Le rapport intitulé Protéger la nature, protéger la vie indique que plusieurs objectifs du Canada en matière de biodiversité n’ont pas été atteints au fil des ans. Par exemple, la cible de 17 % d’aires protégées terrestres en 2020 n’a pas été respectée à l’échelle canadienne. « Les lois canadiennes échouent systématiquement à protéger la biodiversité », conclut notamment Greenpeace.

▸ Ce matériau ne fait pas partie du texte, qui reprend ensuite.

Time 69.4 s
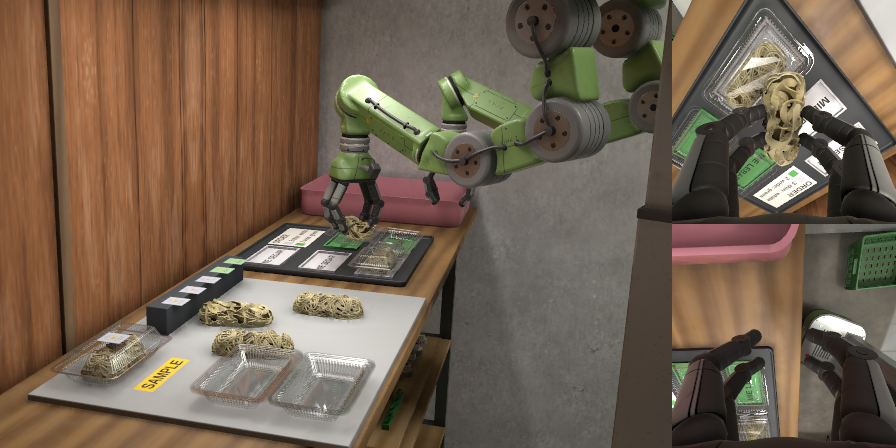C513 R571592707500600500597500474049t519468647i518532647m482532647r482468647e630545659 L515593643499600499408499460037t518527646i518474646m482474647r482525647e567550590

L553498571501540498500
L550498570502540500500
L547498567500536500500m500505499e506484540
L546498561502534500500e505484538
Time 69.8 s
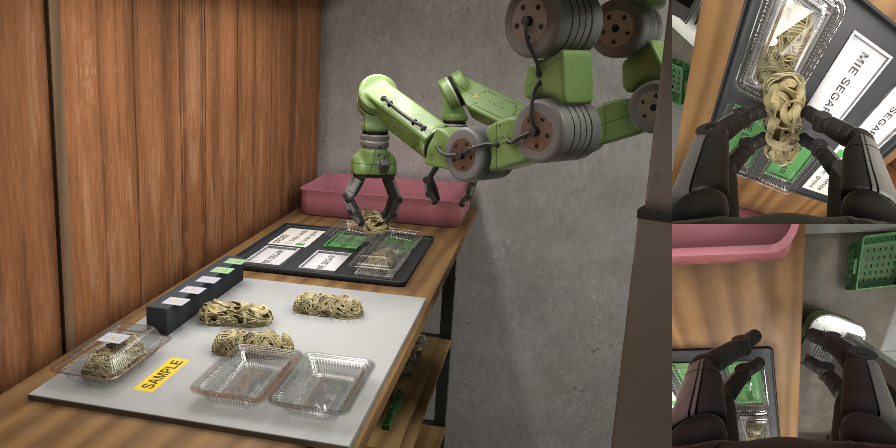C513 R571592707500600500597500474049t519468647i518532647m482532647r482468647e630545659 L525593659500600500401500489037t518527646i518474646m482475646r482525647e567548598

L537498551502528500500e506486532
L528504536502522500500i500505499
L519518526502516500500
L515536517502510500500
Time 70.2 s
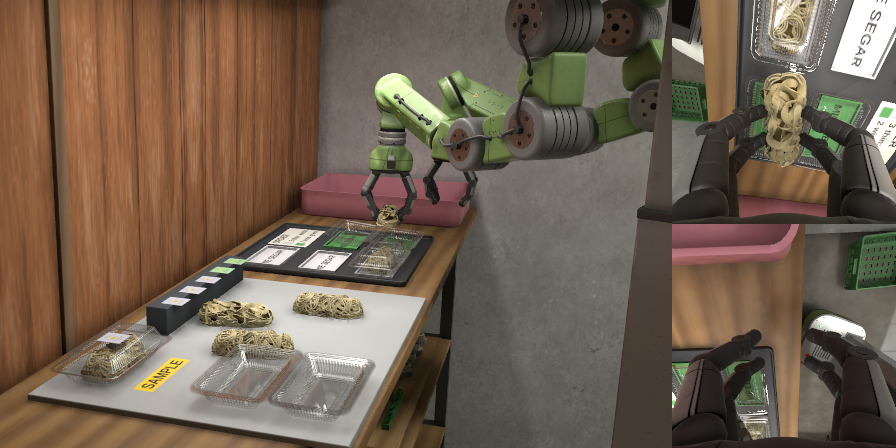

Les lois fédérales et la plupart des lois provinciales n’exigent même pas l’évaluation des impacts des projets d’exploitation minière, pétrolière et gazière, des barrages et d’autres ressources sur la biodiversité, à l’exception d’un nombre restreint de projets jugés majeurs. » Selon l’organisation, la LEP n’a pas permis de protéger adéquatement les espèces en péril au pays, et la Loi sur les espèces sauvages du Canada ainsi que la Loi sur la convention concernant les oiseaux migrateurs « sont désuètes et doivent être réformées ».

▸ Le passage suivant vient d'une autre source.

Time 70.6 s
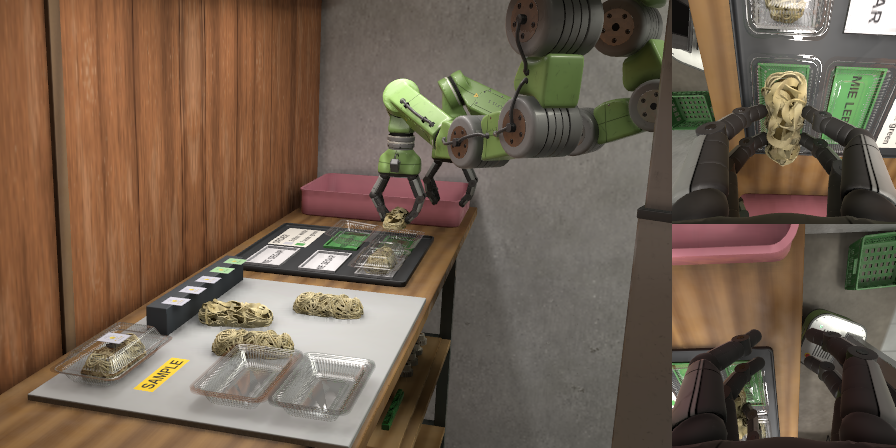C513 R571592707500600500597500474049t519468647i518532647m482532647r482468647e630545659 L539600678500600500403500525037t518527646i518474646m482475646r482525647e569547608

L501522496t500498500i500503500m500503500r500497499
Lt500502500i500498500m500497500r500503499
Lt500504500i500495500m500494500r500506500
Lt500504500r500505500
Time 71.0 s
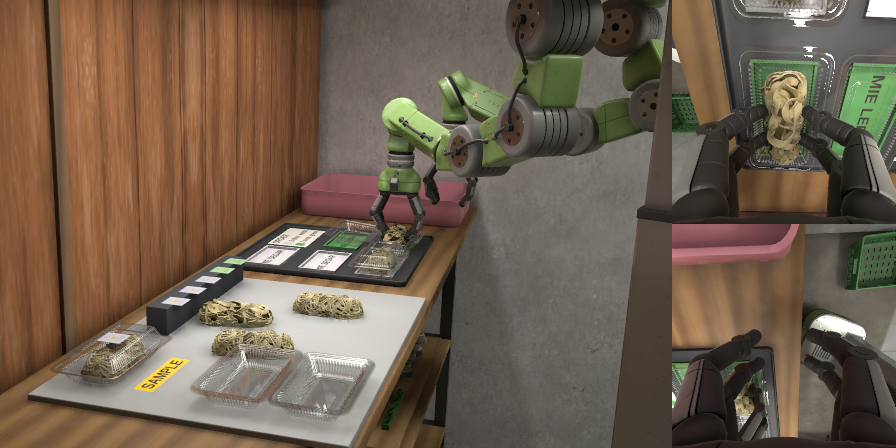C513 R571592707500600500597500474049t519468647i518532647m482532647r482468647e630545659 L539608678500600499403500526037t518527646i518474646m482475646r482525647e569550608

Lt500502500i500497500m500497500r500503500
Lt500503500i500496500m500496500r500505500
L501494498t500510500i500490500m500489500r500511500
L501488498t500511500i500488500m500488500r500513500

Une loi sur la nature et la biodiversité

« À la lumière de cette crise écologique sans précédent et de ce système législatif défaillant, nous croyons qu’une solution législative s’impose de toute urgence », conclut le rapport de Greenpeace. La loi suggérée s’inspirerait de la Loi sur la responsabilité en matière de carboneutralité, qui force notamment la reddition de comptes du gouvernement fédéral sur les questions touchant les changements climatiques. « Ce qu’on veut, c’est un mécanisme pour suivre les objectifs et rendre des comptes au public chaque année », explique Salomé Sané, chargée de la campagne nature et alimentation chez Greenpeace Canada. « On souhaite que le ministre de l’Environnement [Steven Guilbeault] s’engage à promulguer un texte de loi au niveau fédéral. »

« Le temps pour agir est limité »

« Ce rapport est vraiment d’actualité. Il est au diapason des discussions actuelles sur la biodiversité », signale Jérôme Dupras, professeur au département des sciences naturelles à l’Université du Québec en Outaouais. À l’image des feuilles de route pour le climat, il croit que la biodiversité est mûre pour ce genre de proposition. Selon Alain Branchaud, directeur général de la Société pour la nature et les parcs au Québec, « une loi similaire à la loi sur la carboneutralité faciliterait certes l’élaboration d’une stratégie pour l’atteinte des cibles de protection de la biodiversité et contribuerait à la mise en place d’une approche pangouvernementale tout en augmentant la transparence sur les actions fédérales ». Cependant, M. Branchaud juge qu’une telle loi ne pourrait se substituer aux lois existantes. « Il faudra éviter de perdre notre temps avec des mécanismes d’autoflagellation improductifs. Les gouvernements, les nations autochtones et les organisations du pays doivent avant tout travailler ensemble et avec détermination vers l’atteinte de résultats concrets. Le temps pour agir est limité. »

« Un rattrapage à faire »

« Les questions touchant la crise climatique ont une à deux décennies d’avance sur la biodiversité. Le climat prend beaucoup de place dans le débat public. Il y a un rattrapage à faire », rappelle Jérôme Dupras. L’expert en évaluation économique des services écosystémiques indique que les enjeux de diversité biologique sont souvent plus complexes que les questions climatiques. « La biodiversité, c’est mobile, invisible et silencieux », dit-il. Il n’en demeure pas moins, précise-t-il, que les deux enjeux sont intimement liés. « La biodiversité, c’est littéralement ce qu’on mange, ce qu’on boit et ce qu’on respire. Et la moitié des médicaments sur le marché viennent de la nature. »

En savoir plus

  • 25 %

Moins du quart des populations de rainette faux-grillon qui subsistent à ce jour au Québec « seraient capables de se maintenir à moyen terme si les conditions demeuraient telles quelles ».

Ministère des Forêts, de la Faune et des Parcs

80 %
L’agriculture est responsable de 80 % de la déforestation dans le monde. Or, entre 75 % et 80 % de ces terres agricoles servent uniquement à produire des aliments pour le bétail.